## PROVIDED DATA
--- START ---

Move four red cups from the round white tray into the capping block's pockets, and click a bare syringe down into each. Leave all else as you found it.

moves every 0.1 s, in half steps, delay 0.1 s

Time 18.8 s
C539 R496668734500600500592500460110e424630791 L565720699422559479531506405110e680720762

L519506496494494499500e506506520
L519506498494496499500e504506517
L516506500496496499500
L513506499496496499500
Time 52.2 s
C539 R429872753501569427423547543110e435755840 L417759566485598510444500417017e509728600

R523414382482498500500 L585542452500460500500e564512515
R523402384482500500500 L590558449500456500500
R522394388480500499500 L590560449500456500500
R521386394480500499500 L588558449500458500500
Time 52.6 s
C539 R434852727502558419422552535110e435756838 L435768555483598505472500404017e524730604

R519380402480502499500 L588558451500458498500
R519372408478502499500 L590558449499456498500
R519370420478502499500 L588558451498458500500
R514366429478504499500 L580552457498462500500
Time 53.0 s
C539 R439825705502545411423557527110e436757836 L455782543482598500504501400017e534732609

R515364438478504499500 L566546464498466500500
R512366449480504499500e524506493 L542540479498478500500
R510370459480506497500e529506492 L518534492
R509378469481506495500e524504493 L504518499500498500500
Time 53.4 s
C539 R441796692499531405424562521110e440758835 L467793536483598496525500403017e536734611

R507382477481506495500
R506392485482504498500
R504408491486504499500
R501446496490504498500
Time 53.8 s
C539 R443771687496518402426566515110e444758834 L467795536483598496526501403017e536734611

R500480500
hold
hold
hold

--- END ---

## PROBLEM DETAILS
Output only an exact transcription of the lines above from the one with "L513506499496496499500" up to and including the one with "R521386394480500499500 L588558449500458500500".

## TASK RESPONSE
L513506499496496499500
Time 52.2 s
C539 R429872753501569427423547543110e435755840 L417759566485598510444500417017e509728600

R523414382482498500500 L585542452500460500500e564512515
R523402384482500500500 L590558449500456500500
R522394388480500499500 L590560449500456500500
R521386394480500499500 L588558449500458500500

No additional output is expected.